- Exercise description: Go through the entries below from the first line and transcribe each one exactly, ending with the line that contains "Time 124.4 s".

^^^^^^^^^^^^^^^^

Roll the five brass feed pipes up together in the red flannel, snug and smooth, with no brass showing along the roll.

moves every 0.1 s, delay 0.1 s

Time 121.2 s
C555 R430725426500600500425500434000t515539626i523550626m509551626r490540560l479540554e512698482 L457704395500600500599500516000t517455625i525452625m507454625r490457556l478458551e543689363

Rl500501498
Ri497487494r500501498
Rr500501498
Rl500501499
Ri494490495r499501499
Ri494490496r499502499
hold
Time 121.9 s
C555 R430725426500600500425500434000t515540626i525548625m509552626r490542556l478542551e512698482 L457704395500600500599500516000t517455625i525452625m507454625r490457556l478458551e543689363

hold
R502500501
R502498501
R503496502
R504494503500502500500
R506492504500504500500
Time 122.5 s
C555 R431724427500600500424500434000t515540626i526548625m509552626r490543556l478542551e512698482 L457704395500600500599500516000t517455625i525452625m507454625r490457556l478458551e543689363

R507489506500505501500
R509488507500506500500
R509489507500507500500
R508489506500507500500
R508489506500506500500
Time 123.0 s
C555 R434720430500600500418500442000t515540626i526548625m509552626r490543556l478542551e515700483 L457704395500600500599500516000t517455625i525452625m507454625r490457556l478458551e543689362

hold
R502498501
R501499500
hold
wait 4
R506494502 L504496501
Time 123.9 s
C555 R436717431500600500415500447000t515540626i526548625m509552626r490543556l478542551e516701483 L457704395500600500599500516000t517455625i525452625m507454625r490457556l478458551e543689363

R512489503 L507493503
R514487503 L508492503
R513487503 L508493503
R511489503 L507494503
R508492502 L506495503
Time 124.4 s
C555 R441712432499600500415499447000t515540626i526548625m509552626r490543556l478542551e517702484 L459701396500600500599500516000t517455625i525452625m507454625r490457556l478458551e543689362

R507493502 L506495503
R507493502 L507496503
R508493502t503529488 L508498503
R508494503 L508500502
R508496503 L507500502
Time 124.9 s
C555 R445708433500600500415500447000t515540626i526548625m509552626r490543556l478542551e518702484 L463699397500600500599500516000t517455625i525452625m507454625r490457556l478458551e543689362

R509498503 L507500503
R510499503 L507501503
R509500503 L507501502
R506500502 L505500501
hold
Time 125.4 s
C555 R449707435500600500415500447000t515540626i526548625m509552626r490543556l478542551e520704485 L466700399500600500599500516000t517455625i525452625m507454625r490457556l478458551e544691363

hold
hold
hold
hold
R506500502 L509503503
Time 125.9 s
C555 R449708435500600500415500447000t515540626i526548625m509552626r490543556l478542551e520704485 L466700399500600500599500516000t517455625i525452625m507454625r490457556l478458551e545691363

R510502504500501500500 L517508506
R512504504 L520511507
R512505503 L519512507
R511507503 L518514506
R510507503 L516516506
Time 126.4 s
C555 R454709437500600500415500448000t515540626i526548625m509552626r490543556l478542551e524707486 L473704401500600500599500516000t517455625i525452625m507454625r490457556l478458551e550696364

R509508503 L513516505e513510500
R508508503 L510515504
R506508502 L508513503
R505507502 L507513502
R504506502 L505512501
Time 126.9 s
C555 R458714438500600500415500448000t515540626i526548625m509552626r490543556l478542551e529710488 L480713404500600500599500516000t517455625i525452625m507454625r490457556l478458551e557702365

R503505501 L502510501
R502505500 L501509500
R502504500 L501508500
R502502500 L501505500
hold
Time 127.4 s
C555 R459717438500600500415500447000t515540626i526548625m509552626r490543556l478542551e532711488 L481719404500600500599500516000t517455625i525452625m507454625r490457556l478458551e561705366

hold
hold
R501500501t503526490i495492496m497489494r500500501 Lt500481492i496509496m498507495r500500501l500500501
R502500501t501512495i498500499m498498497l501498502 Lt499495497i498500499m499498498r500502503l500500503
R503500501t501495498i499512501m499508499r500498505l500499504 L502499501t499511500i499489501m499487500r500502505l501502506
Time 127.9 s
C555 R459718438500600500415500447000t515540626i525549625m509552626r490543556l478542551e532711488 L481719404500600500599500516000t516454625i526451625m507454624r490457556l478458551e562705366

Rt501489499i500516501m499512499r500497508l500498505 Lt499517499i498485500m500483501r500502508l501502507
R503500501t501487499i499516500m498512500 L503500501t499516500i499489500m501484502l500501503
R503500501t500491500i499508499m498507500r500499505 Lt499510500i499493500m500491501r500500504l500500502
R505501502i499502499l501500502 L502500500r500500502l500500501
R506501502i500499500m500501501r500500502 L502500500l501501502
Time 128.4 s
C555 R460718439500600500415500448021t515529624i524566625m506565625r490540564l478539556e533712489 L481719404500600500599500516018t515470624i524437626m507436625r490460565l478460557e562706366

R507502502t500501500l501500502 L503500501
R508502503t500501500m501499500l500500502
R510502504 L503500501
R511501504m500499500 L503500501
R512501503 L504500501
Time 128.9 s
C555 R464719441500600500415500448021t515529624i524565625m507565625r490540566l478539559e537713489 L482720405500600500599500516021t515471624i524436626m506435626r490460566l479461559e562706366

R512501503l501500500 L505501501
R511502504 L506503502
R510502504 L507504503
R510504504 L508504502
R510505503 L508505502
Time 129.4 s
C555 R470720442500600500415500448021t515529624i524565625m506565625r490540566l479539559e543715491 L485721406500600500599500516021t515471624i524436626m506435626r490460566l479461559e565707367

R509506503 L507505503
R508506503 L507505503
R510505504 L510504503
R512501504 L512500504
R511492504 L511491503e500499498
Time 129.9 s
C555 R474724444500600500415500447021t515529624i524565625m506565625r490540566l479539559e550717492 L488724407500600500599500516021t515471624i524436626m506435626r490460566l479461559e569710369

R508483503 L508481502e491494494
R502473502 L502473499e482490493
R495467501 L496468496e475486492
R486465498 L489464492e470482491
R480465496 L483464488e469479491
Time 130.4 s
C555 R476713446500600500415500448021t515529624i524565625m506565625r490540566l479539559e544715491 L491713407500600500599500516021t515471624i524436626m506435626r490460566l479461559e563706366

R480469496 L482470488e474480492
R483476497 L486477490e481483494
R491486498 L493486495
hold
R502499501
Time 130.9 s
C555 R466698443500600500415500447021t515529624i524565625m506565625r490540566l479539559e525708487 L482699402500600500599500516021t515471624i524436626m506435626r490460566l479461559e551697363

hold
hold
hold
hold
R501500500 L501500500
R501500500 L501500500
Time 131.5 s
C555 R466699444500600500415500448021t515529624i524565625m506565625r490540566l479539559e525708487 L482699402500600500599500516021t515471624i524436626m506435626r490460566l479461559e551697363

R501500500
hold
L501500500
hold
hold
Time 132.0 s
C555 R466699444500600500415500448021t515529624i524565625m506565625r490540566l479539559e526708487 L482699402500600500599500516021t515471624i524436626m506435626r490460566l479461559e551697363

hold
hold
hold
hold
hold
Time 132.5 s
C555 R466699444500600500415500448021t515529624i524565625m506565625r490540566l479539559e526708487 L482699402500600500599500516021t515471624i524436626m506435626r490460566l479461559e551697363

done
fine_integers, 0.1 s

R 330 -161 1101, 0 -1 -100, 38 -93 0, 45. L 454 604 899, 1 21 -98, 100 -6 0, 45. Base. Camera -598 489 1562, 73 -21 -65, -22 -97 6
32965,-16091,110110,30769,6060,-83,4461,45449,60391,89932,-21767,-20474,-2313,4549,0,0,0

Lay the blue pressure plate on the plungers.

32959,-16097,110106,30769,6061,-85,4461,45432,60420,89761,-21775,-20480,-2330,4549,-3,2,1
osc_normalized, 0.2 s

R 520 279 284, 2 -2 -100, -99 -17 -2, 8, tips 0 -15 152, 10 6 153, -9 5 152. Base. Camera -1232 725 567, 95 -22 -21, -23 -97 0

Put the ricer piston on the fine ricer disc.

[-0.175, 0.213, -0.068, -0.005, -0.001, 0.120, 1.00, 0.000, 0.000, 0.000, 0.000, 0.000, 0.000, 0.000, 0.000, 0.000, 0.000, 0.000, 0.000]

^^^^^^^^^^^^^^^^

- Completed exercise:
Roll the five brass feed pipes up together in the red flannel, snug and smooth, with no brass showing along the roll.

moves every 0.1 s, delay 0.1 s

Time 121.2 s
C555 R430725426500600500425500434000t515539626i523550626m509551626r490540560l479540554e512698482 L457704395500600500599500516000t517455625i525452625m507454625r490457556l478458551e543689363

Rl500501498
Ri497487494r500501498
Rr500501498
Rl500501499
Ri494490495r499501499
Ri494490496r499502499
hold
Time 121.9 s
C555 R430725426500600500425500434000t515540626i525548625m509552626r490542556l478542551e512698482 L457704395500600500599500516000t517455625i525452625m507454625r490457556l478458551e543689363

hold
R502500501
R502498501
R503496502
R504494503500502500500
R506492504500504500500
Time 122.5 s
C555 R431724427500600500424500434000t515540626i526548625m509552626r490543556l478542551e512698482 L457704395500600500599500516000t517455625i525452625m507454625r490457556l478458551e543689363

R507489506500505501500
R509488507500506500500
R509489507500507500500
R508489506500507500500
R508489506500506500500
Time 123.0 s
C555 R434720430500600500418500442000t515540626i526548625m509552626r490543556l478542551e515700483 L457704395500600500599500516000t517455625i525452625m507454625r490457556l478458551e543689362

hold
R502498501
R501499500
hold
wait 4
R506494502 L504496501
Time 123.9 s
C555 R436717431500600500415500447000t515540626i526548625m509552626r490543556l478542551e516701483 L457704395500600500599500516000t517455625i525452625m507454625r490457556l478458551e543689363

R512489503 L507493503
R514487503 L508492503
R513487503 L508493503
R511489503 L507494503
R508492502 L506495503
Time 124.4 s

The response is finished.